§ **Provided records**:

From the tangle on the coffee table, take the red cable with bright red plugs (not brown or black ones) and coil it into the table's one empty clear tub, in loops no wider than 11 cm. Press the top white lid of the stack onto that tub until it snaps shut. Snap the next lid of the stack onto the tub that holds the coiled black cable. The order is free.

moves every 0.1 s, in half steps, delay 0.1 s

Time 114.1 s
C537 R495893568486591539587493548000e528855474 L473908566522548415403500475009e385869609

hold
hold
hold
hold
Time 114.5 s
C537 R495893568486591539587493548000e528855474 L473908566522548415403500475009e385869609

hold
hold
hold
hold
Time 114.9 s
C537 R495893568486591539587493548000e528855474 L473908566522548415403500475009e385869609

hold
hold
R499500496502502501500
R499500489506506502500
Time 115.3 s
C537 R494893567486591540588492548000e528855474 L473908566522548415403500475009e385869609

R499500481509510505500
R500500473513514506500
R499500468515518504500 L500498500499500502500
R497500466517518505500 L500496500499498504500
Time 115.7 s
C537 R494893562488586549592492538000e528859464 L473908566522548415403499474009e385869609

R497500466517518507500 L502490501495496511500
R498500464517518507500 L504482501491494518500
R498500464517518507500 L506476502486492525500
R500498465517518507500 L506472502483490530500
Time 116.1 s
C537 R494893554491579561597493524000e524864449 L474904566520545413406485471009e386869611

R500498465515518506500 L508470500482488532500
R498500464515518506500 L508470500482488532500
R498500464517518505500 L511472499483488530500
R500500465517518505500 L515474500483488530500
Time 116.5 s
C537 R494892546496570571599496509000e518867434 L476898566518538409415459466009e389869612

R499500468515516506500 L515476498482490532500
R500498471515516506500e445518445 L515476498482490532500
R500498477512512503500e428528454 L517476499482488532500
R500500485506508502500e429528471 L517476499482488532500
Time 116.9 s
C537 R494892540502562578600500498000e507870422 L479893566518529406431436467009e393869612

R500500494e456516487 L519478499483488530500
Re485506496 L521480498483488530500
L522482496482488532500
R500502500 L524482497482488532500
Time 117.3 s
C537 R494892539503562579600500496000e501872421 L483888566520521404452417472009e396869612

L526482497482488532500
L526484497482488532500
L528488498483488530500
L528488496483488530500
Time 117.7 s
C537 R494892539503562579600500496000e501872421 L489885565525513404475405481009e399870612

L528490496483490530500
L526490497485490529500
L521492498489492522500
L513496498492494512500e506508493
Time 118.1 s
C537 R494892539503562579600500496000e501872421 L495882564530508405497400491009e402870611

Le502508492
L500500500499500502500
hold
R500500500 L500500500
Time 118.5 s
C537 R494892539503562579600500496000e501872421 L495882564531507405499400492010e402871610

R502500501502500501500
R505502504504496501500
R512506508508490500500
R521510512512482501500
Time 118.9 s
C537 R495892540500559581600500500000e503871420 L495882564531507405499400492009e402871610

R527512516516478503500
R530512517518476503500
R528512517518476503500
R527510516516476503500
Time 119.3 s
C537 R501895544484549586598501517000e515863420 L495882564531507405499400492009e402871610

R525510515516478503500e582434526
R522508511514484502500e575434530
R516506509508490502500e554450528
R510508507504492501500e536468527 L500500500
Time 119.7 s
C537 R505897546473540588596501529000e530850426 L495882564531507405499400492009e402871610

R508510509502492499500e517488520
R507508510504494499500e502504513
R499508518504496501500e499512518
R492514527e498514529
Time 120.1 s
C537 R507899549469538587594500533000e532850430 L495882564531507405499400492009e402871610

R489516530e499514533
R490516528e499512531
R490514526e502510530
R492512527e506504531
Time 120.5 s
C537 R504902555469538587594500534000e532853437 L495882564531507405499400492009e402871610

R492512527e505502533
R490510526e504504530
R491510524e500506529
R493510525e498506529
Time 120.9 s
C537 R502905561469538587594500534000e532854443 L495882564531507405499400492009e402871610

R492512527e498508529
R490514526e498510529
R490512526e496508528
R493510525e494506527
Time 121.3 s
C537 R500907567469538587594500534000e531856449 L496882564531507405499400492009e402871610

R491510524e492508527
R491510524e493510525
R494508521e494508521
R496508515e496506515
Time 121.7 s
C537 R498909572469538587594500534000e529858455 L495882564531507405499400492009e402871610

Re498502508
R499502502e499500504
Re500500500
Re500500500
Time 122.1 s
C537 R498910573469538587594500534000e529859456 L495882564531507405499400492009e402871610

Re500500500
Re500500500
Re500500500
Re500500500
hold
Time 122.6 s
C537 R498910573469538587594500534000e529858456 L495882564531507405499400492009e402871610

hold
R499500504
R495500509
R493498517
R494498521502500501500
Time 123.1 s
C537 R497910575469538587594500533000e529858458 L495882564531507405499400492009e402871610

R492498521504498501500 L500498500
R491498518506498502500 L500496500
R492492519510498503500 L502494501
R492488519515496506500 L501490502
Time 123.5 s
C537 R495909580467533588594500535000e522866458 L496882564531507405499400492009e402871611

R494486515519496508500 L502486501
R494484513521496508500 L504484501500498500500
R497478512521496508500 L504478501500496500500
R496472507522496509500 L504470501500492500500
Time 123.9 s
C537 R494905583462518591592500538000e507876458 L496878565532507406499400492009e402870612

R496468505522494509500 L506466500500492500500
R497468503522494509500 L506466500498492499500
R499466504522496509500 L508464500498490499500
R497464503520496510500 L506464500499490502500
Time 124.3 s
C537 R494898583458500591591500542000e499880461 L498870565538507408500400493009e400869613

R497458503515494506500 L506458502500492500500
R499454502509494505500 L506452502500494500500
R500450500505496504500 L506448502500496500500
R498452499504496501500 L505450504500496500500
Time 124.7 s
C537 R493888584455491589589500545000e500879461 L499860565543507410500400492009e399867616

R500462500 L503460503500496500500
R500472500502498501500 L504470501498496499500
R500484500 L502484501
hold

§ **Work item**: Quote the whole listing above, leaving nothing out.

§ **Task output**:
From the tangle on the coffee table, take the red cable with bright red plugs (not brown or black ones) and coil it into the table's one empty clear tub, in loops no wider than 11 cm. Press the top white lid of the stack onto that tub until it snaps shut. Snap the next lid of the stack onto the tub that holds the coiled black cable. The order is free.

moves every 0.1 s, in half steps, delay 0.1 s

Time 114.1 s
C537 R495893568486591539587493548000e528855474 L473908566522548415403500475009e385869609

hold
hold
hold
hold
Time 114.5 s
C537 R495893568486591539587493548000e528855474 L473908566522548415403500475009e385869609

hold
hold
hold
hold
Time 114.9 s
C537 R495893568486591539587493548000e528855474 L473908566522548415403500475009e385869609

hold
hold
R499500496502502501500
R499500489506506502500
Time 115.3 s
C537 R494893567486591540588492548000e528855474 L473908566522548415403500475009e385869609

R499500481509510505500
R500500473513514506500
R499500468515518504500 L500498500499500502500
R497500466517518505500 L500496500499498504500
Time 115.7 s
C537 R494893562488586549592492538000e528859464 L473908566522548415403499474009e385869609

R497500466517518507500 L502490501495496511500
R498500464517518507500 L504482501491494518500
R498500464517518507500 L506476502486492525500
R500498465517518507500 L506472502483490530500
Time 116.1 s
C537 R494893554491579561597493524000e524864449 L474904566520545413406485471009e386869611

R500498465515518506500 L508470500482488532500
R498500464515518506500 L508470500482488532500
R498500464517518505500 L511472499483488530500
R500500465517518505500 L515474500483488530500
Time 116.5 s
C537 R494892546496570571599496509000e518867434 L476898566518538409415459466009e389869612

R499500468515516506500 L515476498482490532500
R500498471515516506500e445518445 L515476498482490532500
R500498477512512503500e428528454 L517476499482488532500
R500500485506508502500e429528471 L517476499482488532500
Time 116.9 s
C537 R494892540502562578600500498000e507870422 L479893566518529406431436467009e393869612

R500500494e456516487 L519478499483488530500
Re485506496 L521480498483488530500
L522482496482488532500
R500502500 L524482497482488532500
Time 117.3 s
C537 R494892539503562579600500496000e501872421 L483888566520521404452417472009e396869612

L526482497482488532500
L526484497482488532500
L528488498483488530500
L528488496483488530500
Time 117.7 s
C537 R494892539503562579600500496000e501872421 L489885565525513404475405481009e399870612

L528490496483490530500
L526490497485490529500
L521492498489492522500
L513496498492494512500e506508493
Time 118.1 s
C537 R494892539503562579600500496000e501872421 L495882564530508405497400491009e402870611

Le502508492
L500500500499500502500
hold
R500500500 L500500500
Time 118.5 s
C537 R494892539503562579600500496000e501872421 L495882564531507405499400492010e402871610

R502500501502500501500
R505502504504496501500
R512506508508490500500
R521510512512482501500
Time 118.9 s
C537 R495892540500559581600500500000e503871420 L495882564531507405499400492009e402871610

R527512516516478503500
R530512517518476503500
R528512517518476503500
R527510516516476503500
Time 119.3 s
C537 R501895544484549586598501517000e515863420 L495882564531507405499400492009e402871610

R525510515516478503500e582434526
R522508511514484502500e575434530
R516506509508490502500e554450528
R510508507504492501500e536468527 L500500500
Time 119.7 s
C537 R505897546473540588596501529000e530850426 L495882564531507405499400492009e402871610

R508510509502492499500e517488520
R507508510504494499500e502504513
R499508518504496501500e499512518
R492514527e498514529
Time 120.1 s
C537 R507899549469538587594500533000e532850430 L495882564531507405499400492009e402871610

R489516530e499514533
R490516528e499512531
R490514526e502510530
R492512527e506504531
Time 120.5 s
C537 R504902555469538587594500534000e532853437 L495882564531507405499400492009e402871610

R492512527e505502533
R490510526e504504530
R491510524e500506529
R493510525e498506529
Time 120.9 s
C537 R502905561469538587594500534000e532854443 L495882564531507405499400492009e402871610

R492512527e498508529
R490514526e498510529
R490512526e496508528
R493510525e494506527
Time 121.3 s
C537 R500907567469538587594500534000e531856449 L496882564531507405499400492009e402871610

R491510524e492508527
R491510524e493510525
R494508521e494508521
R496508515e496506515
Time 121.7 s
C537 R498909572469538587594500534000e529858455 L495882564531507405499400492009e402871610

Re498502508
R499502502e499500504
Re500500500
Re500500500
Time 122.1 s
C537 R498910573469538587594500534000e529859456 L495882564531507405499400492009e402871610

Re500500500
Re500500500
Re500500500
Re500500500
hold
Time 122.6 s
C537 R498910573469538587594500534000e529858456 L495882564531507405499400492009e402871610

hold
R499500504
R495500509
R493498517
R494498521502500501500
Time 123.1 s
C537 R497910575469538587594500533000e529858458 L495882564531507405499400492009e402871610

R492498521504498501500 L500498500
R491498518506498502500 L500496500
R492492519510498503500 L502494501
R492488519515496506500 L501490502
Time 123.5 s
C537 R495909580467533588594500535000e522866458 L496882564531507405499400492009e402871611

R494486515519496508500 L502486501
R494484513521496508500 L504484501500498500500
R497478512521496508500 L504478501500496500500
R496472507522496509500 L504470501500492500500
Time 123.9 s
C537 R494905583462518591592500538000e507876458 L496878565532507406499400492009e402870612

R496468505522494509500 L506466500500492500500
R497468503522494509500 L506466500498492499500
R499466504522496509500 L508464500498490499500
R497464503520496510500 L506464500499490502500
Time 124.3 s
C537 R494898583458500591591500542000e499880461 L498870565538507408500400493009e400869613

R497458503515494506500 L506458502500492500500
R499454502509494505500 L506452502500494500500
R500450500505496504500 L506448502500496500500
R498452499504496501500 L505450504500496500500
Time 124.7 s
C537 R493888584455491589589500545000e500879461 L499860565543507410500400492009e399867616

R500462500 L503460503500496500500
R500472500502498501500 L504470501498496499500
R500484500 L502484501
hold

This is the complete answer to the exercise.